This week the Globe and Mail revealed that Canada's Democratic Institutions Minister Maryam Monsef was actually born in Iran, not Afghanistan as she had previously stated.
Inquiries from the newspaper prompted Monsef to ask her mom about her roots, who informed Monsef that she was in fact born in Mashhad, Iran, about 370 kilometres northwest of where she thought she was born in Herat, Afghanistan. Monsef said the discovery was emotional and explained that even though she was born in Iran, she's an Afghan citizen and did spend part of her early life in Herat. Her father was killed at the Afghan-Iran border in 1988, and her mom fled with Monsef and her two sisters to Canada in 1996, after Herat fell to the Taliban. Monsef was 11 when she immigrated here as a refugee.

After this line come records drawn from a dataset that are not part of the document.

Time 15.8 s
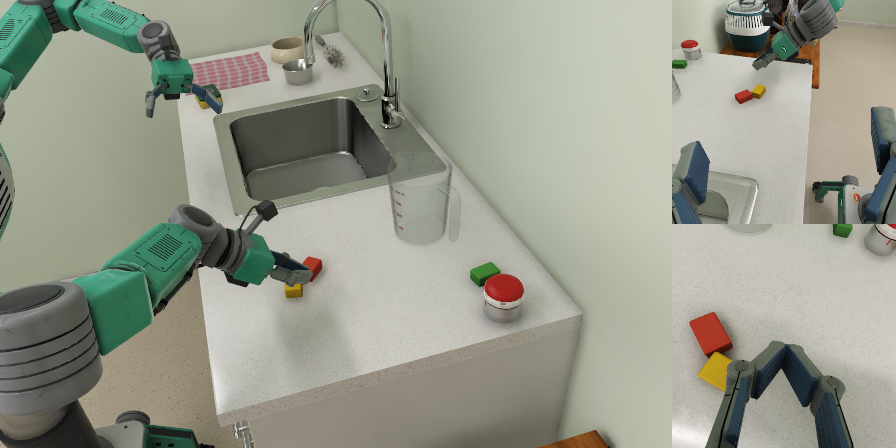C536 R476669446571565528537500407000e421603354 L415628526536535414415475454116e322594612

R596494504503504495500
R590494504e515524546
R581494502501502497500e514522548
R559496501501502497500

For the most part, this sounds like a harrowing piece of someone's personal history. And yet it's become a major news story—one that's put Monsef on the receiving end of incredulity and suspicion.
Ezra Levant of right-wing propaganda site The Rebel accused Monsef of lying so she could "rule over Afghans as some lady warlord" by pursuing a political career there.
Meanwhile Tory leadership candidate Tony Clement has suggested Monsef step aside pending "more of an investigation" of the mix-up and how the government failed to learn of Monsef's true birthplace when she was being vetted.
"It's a very strange story and there has to be more of an investigation," he said, while others have speculated that there were rumours about Monsef being born in Iran so it's unlikely she didn't know about it.
But for people who actually work with refugees, or know anything about immigration, the only thing that's strange is how much of a controversy Monsef's birthplace has become.
"(It's) a lot of fuss about nothing very serious," Jennifer Hyndman, director of the Centre for Refugee Studies at York University told VICE.
"If you look culturally, we can see all the differences in terms of how important the notion of date of birth is, place of birth being sort of equally ephemeral," she said, pointing out that a number of refugees who come to Canada list January 1 as their birth date because they don't know what the real one is.
Hyndman said that after Monsef's father died, it would make sense for Monsef's mother to return to Afghanistan where she likely had extended family.
"I don't think (Monsef) intentionally tried to deceive or mislead Canadians."
Monsef has stated that she was angry at her mother for keeping this information from her; she said her mom didn't think it was important.
Christina Clark-Kazak, assistant professor in refugee and humanitarian affairs at York, speculated Monsef's mom might have omitted telling her she was born in Iran to solidify her identity as an Aghan.
"Sometimes parents do create an attachment to home, a mythology to home for their children in order to given them a sense of history, a sense of place," she said.
As for the security issue, Clark-Kazak said it can be very difficult to do background checks on people who come from war-torn parts of the world because of a lack of records.
"It might be difficult for them to obtain documentation all the way back," she said, which can sometimes present a barrier to employment for immigrants.
Both academics told VICE they didn't think Monsef would be facing this level of scrutiny had she been from a western country instead of Iran and questioned why the Globe was investigating the issue in the first place.
"I think politically Iran has been demonized by the previous federal government," said Hyndman. "I have talked about two tiers of Canadian citizens—those born in Canada and those born outside. Sometimes aspersions are cast on those who are born outside."
Added Clark-Kazak, "It seems discriminatory to me that so much attention and time have been spent investigating the birthplace of Minister Monsef. If this had been a Caucasian minister claiming to have been born in Canada, I doubt no one would deem it worthy of inquiry."